A multistatic configuration consists of spatially distributed transmitting and receiving devices, which can include both BSs and UEs, where each transmitter and receiver forms a bistatic pair. The observations made by receivers are shared with a FC, enhancing sensing performance compared to previous setups. Indeed, the radar cross-section (RCS) is typically highly dependent on the incidence and scattering angles and can exhibit low values or even notches in certain directions. Therefore, collecting echoes from the same object at different angles ensures a diversity gain. In addition to the synchronization challenges inherent in bistatic configurations, a well-designed spatial layout, effective data fusion methods, and strategic scheduling are essential in a distributed configuration. However, unlike bistatic deployments that are affected by the blind zone problem, the multistatic configuration allows the FC to leverage information from multiple bistatic pairs, effectively mitigating this issue. If a target is within the blind zone of one bistatic pair, it can still be detected and located by other pairs.

2.4. Information Fusion in Multisensor Systems

In multisensor systems, whether combining several monostatic BSs or using a multistatic setup, efficient data fusion is crucial and can be categorized into two approaches based on the information shared with the FC. In the first approach, individual sensors (e.g., a BSs or bistatic pair receivers) independently perform target detection and parameter estimation based on observations such as signal strength, time of arrival (ToA), angle of arrival (AoA), or time difference of arrival (TDoA) [25]. This method, known as hard fusion, minimizes network overhead but can result in lower detection and localization accuracy due to information loss and the lack of global data at individual sensors. The least square (LS) algorithm is commonly used to fuse individual estimations but requires at least three sensors for 2D target localization, increasing the risk of missed detections at one or more receivers, particularly when weak target echoes are involved.
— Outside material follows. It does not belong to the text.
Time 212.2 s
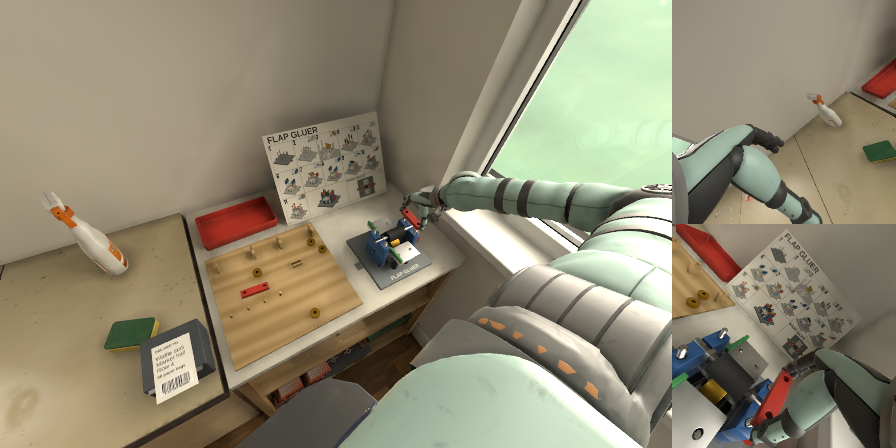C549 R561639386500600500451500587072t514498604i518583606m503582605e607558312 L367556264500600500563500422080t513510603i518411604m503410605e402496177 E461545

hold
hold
In the second approach, each sensor processes the reflected target echoes and transmits soft information to the FC, which then fuses this soft information from all nodes to perform detection and estimation tasks [26]. Soft fusion generally outperforms hard fusion by avoiding the loss of weak targets caused by individual sensor preprocessing. However, this comes at the cost of increased processing and signaling overhead.

Ultimately, the choice of JSC deployment depends on application requirements such as sensing accuracy, range, and system complexity. Monostatic setups, despite the challenges of SI and full-duplex operation, are well suited for simple environments with co-located sensing, such as on-board vehicle systems. Bistatic configurations are ideal for V2V communication and sensing, while multisensor systems offer the greatest flexibility and reliability for applications demanding high precision, such as cooperative driving and collision avoidance. However, these systems rely on a network infrastructure, which, fortunately, is already in place.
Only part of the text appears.